Il GIP di Milano si era presentata al cospetto del CSM per dar conto dei suoi interventi su stampa e televisione in cui aveva denunciato le pressioni che aveva ricevuto da parte di ambienti istituzionali. “Non ho mai detto di avere paura delle Istituzioni” avrebbe riferito il Giudice nel corso dell’audizione, che evidentemente deve essere stata caratterizzata da momenti di enorme tensione, sottolineati addirittura dalle lacrime della Forleo.

Probabilmente, come ha affermato l’avvocato del magistrato, l’Onorevole Giulia Buongiorno, si è trattato “solo di alcuni brevi momenti di commozione” ma di certo, a differenza di quanto sostenuto dal legale, c’è stata una ritrattazione da parte del GIP milanese. Gli spettatori di Annozero  l’avevano infatti ascoltata affermare espressamente di essere stata “vittima di tentativi di delegittimazione e discredito da parte di soggetti istituzionali, che non appartengono al mio ufficio, e anche da appartenenti alle forze dell’ordine.
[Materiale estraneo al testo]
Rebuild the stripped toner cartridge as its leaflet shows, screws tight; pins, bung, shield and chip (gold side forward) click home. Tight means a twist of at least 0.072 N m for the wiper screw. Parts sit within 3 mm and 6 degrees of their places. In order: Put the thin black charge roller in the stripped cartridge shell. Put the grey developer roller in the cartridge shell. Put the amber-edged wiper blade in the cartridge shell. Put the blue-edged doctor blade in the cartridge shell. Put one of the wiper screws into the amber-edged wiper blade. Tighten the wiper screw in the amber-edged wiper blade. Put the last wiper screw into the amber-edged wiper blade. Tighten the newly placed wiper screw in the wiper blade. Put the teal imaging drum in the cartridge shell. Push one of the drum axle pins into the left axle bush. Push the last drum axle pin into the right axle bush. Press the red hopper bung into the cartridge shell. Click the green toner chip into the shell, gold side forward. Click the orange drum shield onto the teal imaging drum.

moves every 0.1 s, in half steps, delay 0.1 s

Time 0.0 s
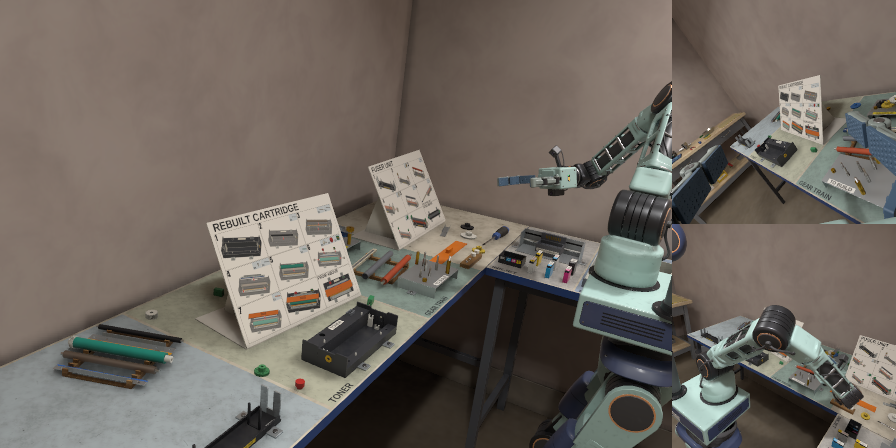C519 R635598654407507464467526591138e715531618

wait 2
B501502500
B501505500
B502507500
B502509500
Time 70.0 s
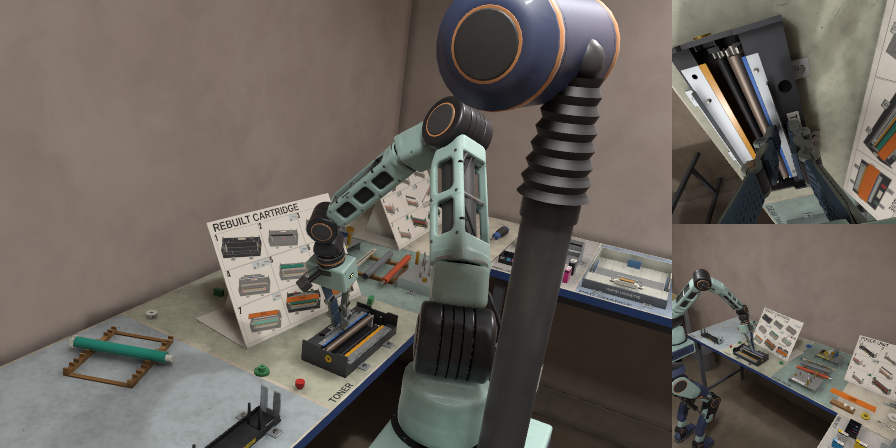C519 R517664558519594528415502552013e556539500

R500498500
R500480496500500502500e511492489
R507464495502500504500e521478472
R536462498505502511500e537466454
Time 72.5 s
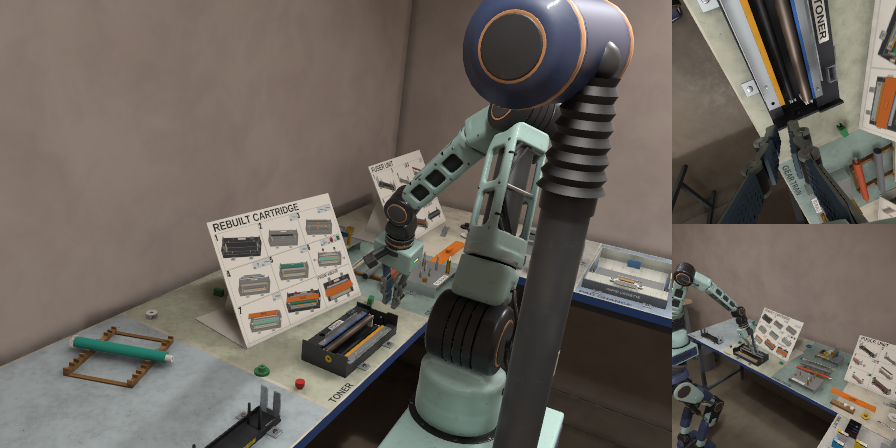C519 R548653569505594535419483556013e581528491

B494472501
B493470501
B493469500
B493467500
Ho pure avuto la fortuna di scoprire chi manovrava queste persone”.

Chi sulla base di queste affermazioni aveva costruito l’immagine di un magistrato disposto a scontrarsi con la prepotenza e la corruzione dei poteri forti, si sarebbe presumibilmente aspettato dichiarazioni di tutt’altro tenore da parte del GIP. Ci si attendeva forse che la Forleo trovasse il coraggio di rendere noti addirittura i nomi dei presunti intimidatori. Invece, da Palazzo dei Marescialli si apprende di un suo comportamento molto più controllato, che copre la vicenda di un alone di mistero. Non si capisce in sostanza se la Forleo abbia inteso attribuire al suo ruolo nel caso UNIPOL le pressioni subite, o se abbia voluto riferirle solo ed esclusivamente all’inchiesta relativa alla sua tragica vicenda familiare.

Fatto sta che l’immagine di Clementina in lacrime innanzi ai colleghi del CSM, lascia supporre che il famigerato GIP della distinzione tra resistenza e terrorismo viva un momento di difficoltà personale e che, dunque, accanto agli errori che certamente ha commesso, debba essere valutata anche la sua temporanea scarsa lucidità per decidere se sottoporla o meno ad azione disciplinare.
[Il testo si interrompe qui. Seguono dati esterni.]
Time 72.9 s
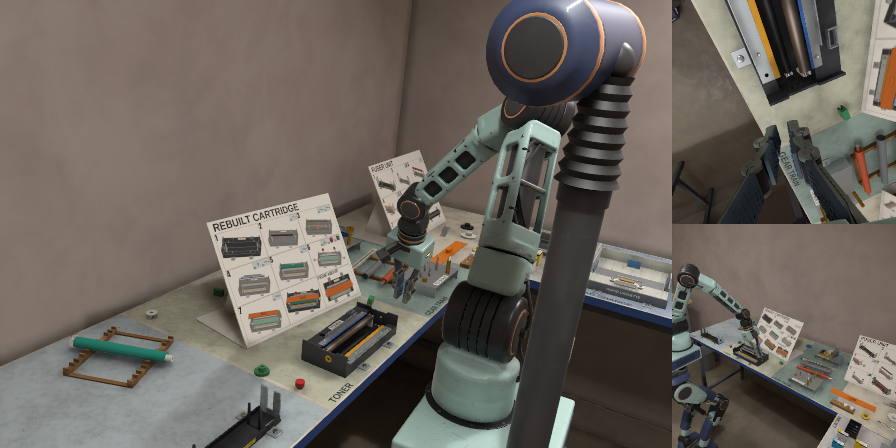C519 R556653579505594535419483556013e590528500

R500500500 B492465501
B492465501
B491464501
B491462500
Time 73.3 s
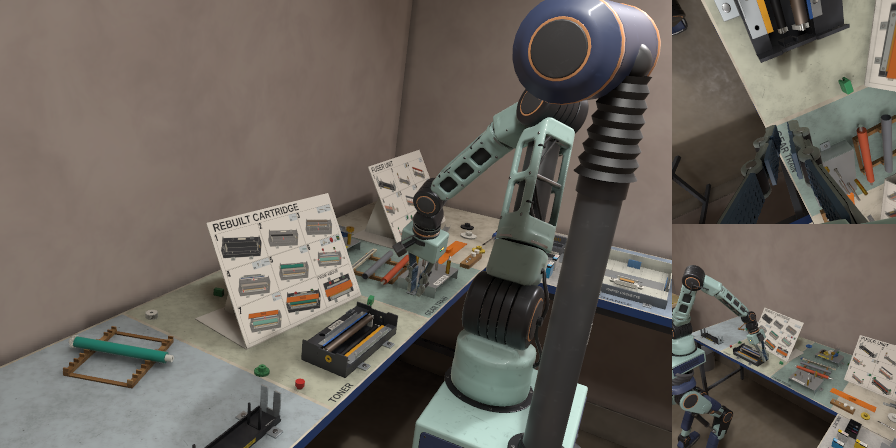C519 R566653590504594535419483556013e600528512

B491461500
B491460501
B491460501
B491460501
Per il momento, comunque, il CSM non sembra intenzionato a dare avvio ad un procedimento nei suoi confronti. Tuttavia, l’organo di autogoverno della magistratura dovrà probabilmente uscire fuori dal suo proverbiale immobilismo per attivarsi in merito ad altri aspetti della vicenda che sono emersi dall’audizione della Forleo. Il giudice per le indagini preliminari avrebbe, infatti, riferito di un colloquio con il procuratore generale di Milano Mario Blandini, che le avrebbe consigliato di essere prudente e di depositare solo le intercettazioni strettamente attinenti all’inchiesta sulle scalate bancarie in modo da assecondare le presunte preoccupazioni di Massimo D’Alema sull’esistenza di sue conversazioni personali con l’indagato Giovanni Consorte, nelle quali il ministro degli Esteri si sarebbe lasciato andare a giudizi spiacevoli su alcuni compagni di partito, compreso Piero Fassino.
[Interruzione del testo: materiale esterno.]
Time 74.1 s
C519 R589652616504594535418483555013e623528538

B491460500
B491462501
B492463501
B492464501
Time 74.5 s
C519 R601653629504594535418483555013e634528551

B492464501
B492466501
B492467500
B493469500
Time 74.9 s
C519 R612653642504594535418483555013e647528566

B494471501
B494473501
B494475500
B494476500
Se così fosse (per la cronaca, sia D’Alema che Blandini hanno smentito tali circostanze), la stessa procura di Milano – che ormai da quindici anni non perde occasione di mettere sotto accusa Berlusconi e le sue aziende, di censurare anche sul piano morale la sua attività di politico e di imprenditore e di aprire con disinvoltura fascicoli finalizzati a discreditare la sua immagine, ma destinati a risolversi sempre in assoluzioni o archiviazioni -, sembrerebbe dunque aver deciso di cambiare improvvisamente rotta e di comportarsi con prudenza, se non addirittura con delicatezza per venire incontro ai timori espressi da Massimo D’Alema.

Le circostanze autorizzano a sospettare che un tale cambiamento sarebbe dovuto al diverso schieramento politico dei due leaders, e accreditano anche i più stravaganti sospetti cospirazionisti sull’uso deviato delle indagini milanesi nei confronti del Cavaliere.

Ma non è da escludersi che, anche in questo caso, il CSM rinunci a fare chiarezza e fornisca così l’ennesima dimostrazione di trovare più interesse nell’equilibrio politico al suo interno che nel reale stato della Giustizia italiana.